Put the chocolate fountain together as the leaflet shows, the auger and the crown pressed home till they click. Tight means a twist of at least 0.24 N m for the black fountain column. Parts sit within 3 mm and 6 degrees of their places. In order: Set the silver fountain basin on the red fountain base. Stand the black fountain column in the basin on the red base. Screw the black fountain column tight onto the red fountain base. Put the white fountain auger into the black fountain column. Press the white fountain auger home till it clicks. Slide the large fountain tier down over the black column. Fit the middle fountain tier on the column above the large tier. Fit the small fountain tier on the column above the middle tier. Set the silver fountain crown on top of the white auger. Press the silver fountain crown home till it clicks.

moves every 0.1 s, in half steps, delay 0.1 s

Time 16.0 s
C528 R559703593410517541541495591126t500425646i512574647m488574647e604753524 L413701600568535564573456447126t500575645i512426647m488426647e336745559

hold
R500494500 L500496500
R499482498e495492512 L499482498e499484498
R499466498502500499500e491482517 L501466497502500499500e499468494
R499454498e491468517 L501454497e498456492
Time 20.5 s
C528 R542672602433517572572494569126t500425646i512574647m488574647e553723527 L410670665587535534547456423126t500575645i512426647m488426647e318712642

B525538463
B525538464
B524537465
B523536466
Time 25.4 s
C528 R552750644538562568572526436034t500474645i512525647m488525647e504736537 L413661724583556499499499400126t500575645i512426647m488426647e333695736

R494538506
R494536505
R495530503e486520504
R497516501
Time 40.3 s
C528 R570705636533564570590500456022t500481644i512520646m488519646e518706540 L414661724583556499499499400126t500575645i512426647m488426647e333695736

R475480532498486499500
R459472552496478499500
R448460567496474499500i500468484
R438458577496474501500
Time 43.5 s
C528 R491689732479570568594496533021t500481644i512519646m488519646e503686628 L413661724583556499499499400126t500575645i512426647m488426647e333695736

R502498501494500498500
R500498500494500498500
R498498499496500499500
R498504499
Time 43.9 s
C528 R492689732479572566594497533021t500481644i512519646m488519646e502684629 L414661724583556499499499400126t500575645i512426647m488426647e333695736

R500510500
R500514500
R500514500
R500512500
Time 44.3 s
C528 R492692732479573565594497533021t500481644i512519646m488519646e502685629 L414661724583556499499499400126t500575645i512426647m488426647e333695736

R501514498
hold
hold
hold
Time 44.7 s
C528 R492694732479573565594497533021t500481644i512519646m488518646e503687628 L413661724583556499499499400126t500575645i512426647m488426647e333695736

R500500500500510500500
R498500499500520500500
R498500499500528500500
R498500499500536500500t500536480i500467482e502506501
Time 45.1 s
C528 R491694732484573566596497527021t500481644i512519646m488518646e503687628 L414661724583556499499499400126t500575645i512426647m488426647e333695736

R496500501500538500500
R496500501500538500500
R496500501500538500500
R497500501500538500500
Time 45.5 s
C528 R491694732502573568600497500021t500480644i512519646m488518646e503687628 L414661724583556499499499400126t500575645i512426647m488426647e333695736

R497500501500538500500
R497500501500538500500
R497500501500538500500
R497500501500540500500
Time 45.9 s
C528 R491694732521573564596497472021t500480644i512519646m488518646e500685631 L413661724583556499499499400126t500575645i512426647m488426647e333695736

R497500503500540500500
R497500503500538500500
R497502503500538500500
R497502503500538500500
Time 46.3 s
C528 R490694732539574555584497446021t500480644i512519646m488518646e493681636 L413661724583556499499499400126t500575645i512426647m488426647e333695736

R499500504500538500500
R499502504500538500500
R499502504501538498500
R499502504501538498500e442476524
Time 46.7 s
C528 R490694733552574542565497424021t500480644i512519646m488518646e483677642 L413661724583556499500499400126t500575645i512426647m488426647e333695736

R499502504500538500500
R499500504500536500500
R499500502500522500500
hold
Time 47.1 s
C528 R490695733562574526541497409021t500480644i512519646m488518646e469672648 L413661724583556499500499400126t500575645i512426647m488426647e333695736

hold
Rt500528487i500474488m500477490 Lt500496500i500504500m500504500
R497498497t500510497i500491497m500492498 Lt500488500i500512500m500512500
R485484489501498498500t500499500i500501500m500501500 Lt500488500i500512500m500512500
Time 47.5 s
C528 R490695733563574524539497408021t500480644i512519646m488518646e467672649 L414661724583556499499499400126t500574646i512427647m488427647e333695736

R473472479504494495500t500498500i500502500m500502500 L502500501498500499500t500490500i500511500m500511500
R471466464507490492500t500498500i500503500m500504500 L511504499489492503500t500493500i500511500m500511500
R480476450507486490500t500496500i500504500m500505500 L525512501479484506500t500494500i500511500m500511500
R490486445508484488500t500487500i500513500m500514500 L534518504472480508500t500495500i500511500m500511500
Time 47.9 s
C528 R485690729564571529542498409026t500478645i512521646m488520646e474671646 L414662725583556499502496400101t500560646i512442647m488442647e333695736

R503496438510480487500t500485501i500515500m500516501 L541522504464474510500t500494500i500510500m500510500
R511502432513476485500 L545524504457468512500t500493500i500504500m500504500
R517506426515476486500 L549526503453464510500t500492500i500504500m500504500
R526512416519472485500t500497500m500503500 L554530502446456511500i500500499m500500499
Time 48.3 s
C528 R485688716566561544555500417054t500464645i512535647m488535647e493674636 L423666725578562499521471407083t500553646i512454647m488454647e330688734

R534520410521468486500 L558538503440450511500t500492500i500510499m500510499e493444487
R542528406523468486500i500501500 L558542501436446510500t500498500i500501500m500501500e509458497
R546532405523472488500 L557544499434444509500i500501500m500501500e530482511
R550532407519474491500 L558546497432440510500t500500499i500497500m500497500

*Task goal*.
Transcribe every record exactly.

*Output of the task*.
Put the chocolate fountain together as the leaflet shows, the auger and the crown pressed home till they click. Tight means a twist of at least 0.24 N m for the black fountain column. Parts sit within 3 mm and 6 degrees of their places. In order: Set the silver fountain basin on the red fountain base. Stand the black fountain column in the basin on the red base. Screw the black fountain column tight onto the red fountain base. Put the white fountain auger into the black fountain column. Press the white fountain auger home till it clicks. Slide the large fountain tier down over the black column. Fit the middle fountain tier on the column above the large tier. Fit the small fountain tier on the column above the middle tier. Set the silver fountain crown on top of the white auger. Press the silver fountain crown home till it clicks.

moves every 0.1 s, in half steps, delay 0.1 s

Time 16.0 s
C528 R559703593410517541541495591126t500425646i512574647m488574647e604753524 L413701600568535564573456447126t500575645i512426647m488426647e336745559

hold
R500494500 L500496500
R499482498e495492512 L499482498e499484498
R499466498502500499500e491482517 L501466497502500499500e499468494
R499454498e491468517 L501454497e498456492
Time 20.5 s
C528 R542672602433517572572494569126t500425646i512574647m488574647e553723527 L410670665587535534547456423126t500575645i512426647m488426647e318712642

B525538463
B525538464
B524537465
B523536466
Time 25.4 s
C528 R552750644538562568572526436034t500474645i512525647m488525647e504736537 L413661724583556499499499400126t500575645i512426647m488426647e333695736

R494538506
R494536505
R495530503e486520504
R497516501
Time 40.3 s
C528 R570705636533564570590500456022t500481644i512520646m488519646e518706540 L414661724583556499499499400126t500575645i512426647m488426647e333695736

R475480532498486499500
R459472552496478499500
R448460567496474499500i500468484
R438458577496474501500
Time 43.5 s
C528 R491689732479570568594496533021t500481644i512519646m488519646e503686628 L413661724583556499499499400126t500575645i512426647m488426647e333695736

R502498501494500498500
R500498500494500498500
R498498499496500499500
R498504499
Time 43.9 s
C528 R492689732479572566594497533021t500481644i512519646m488519646e502684629 L414661724583556499499499400126t500575645i512426647m488426647e333695736

R500510500
R500514500
R500514500
R500512500
Time 44.3 s
C528 R492692732479573565594497533021t500481644i512519646m488519646e502685629 L414661724583556499499499400126t500575645i512426647m488426647e333695736

R501514498
hold
hold
hold
Time 44.7 s
C528 R492694732479573565594497533021t500481644i512519646m488518646e503687628 L413661724583556499499499400126t500575645i512426647m488426647e333695736

R500500500500510500500
R498500499500520500500
R498500499500528500500
R498500499500536500500t500536480i500467482e502506501
Time 45.1 s
C528 R491694732484573566596497527021t500481644i512519646m488518646e503687628 L414661724583556499499499400126t500575645i512426647m488426647e333695736

R496500501500538500500
R496500501500538500500
R496500501500538500500
R497500501500538500500
Time 45.5 s
C528 R491694732502573568600497500021t500480644i512519646m488518646e503687628 L414661724583556499499499400126t500575645i512426647m488426647e333695736

R497500501500538500500
R497500501500538500500
R497500501500538500500
R497500501500540500500
Time 45.9 s
C528 R491694732521573564596497472021t500480644i512519646m488518646e500685631 L413661724583556499499499400126t500575645i512426647m488426647e333695736

R497500503500540500500
R497500503500538500500
R497502503500538500500
R497502503500538500500
Time 46.3 s
C528 R490694732539574555584497446021t500480644i512519646m488518646e493681636 L413661724583556499499499400126t500575645i512426647m488426647e333695736

R499500504500538500500
R499502504500538500500
R499502504501538498500
R499502504501538498500e442476524
Time 46.7 s
C528 R490694733552574542565497424021t500480644i512519646m488518646e483677642 L413661724583556499500499400126t500575645i512426647m488426647e333695736

R499502504500538500500
R499500504500536500500
R499500502500522500500
hold
Time 47.1 s
C528 R490695733562574526541497409021t500480644i512519646m488518646e469672648 L413661724583556499500499400126t500575645i512426647m488426647e333695736

hold
Rt500528487i500474488m500477490 Lt500496500i500504500m500504500
R497498497t500510497i500491497m500492498 Lt500488500i500512500m500512500
R485484489501498498500t500499500i500501500m500501500 Lt500488500i500512500m500512500
Time 47.5 s
C528 R490695733563574524539497408021t500480644i512519646m488518646e467672649 L414661724583556499499499400126t500574646i512427647m488427647e333695736

R473472479504494495500t500498500i500502500m500502500 L502500501498500499500t500490500i500511500m500511500
R471466464507490492500t500498500i500503500m500504500 L511504499489492503500t500493500i500511500m500511500
R480476450507486490500t500496500i500504500m500505500 L525512501479484506500t500494500i500511500m500511500
R490486445508484488500t500487500i500513500m500514500 L534518504472480508500t500495500i500511500m500511500
Time 47.9 s
C528 R485690729564571529542498409026t500478645i512521646m488520646e474671646 L414662725583556499502496400101t500560646i512442647m488442647e333695736

R503496438510480487500t500485501i500515500m500516501 L541522504464474510500t500494500i500510500m500510500
R511502432513476485500 L545524504457468512500t500493500i500504500m500504500
R517506426515476486500 L549526503453464510500t500492500i500504500m500504500
R526512416519472485500t500497500m500503500 L554530502446456511500i500500499m500500499
Time 48.3 s
C528 R485688716566561544555500417054t500464645i512535647m488535647e493674636 L423666725578562499521471407083t500553646i512454647m488454647e330688734

R534520410521468486500 L558538503440450511500t500492500i500510499m500510499e493444487
R542528406523468486500i500501500 L558542501436446510500t500498500i500501500m500501500e509458497
R546532405523472488500 L557544499434444509500i500501500m500501500e530482511
R550532407519474491500 L558546497432440510500t500500499i500497500m500497500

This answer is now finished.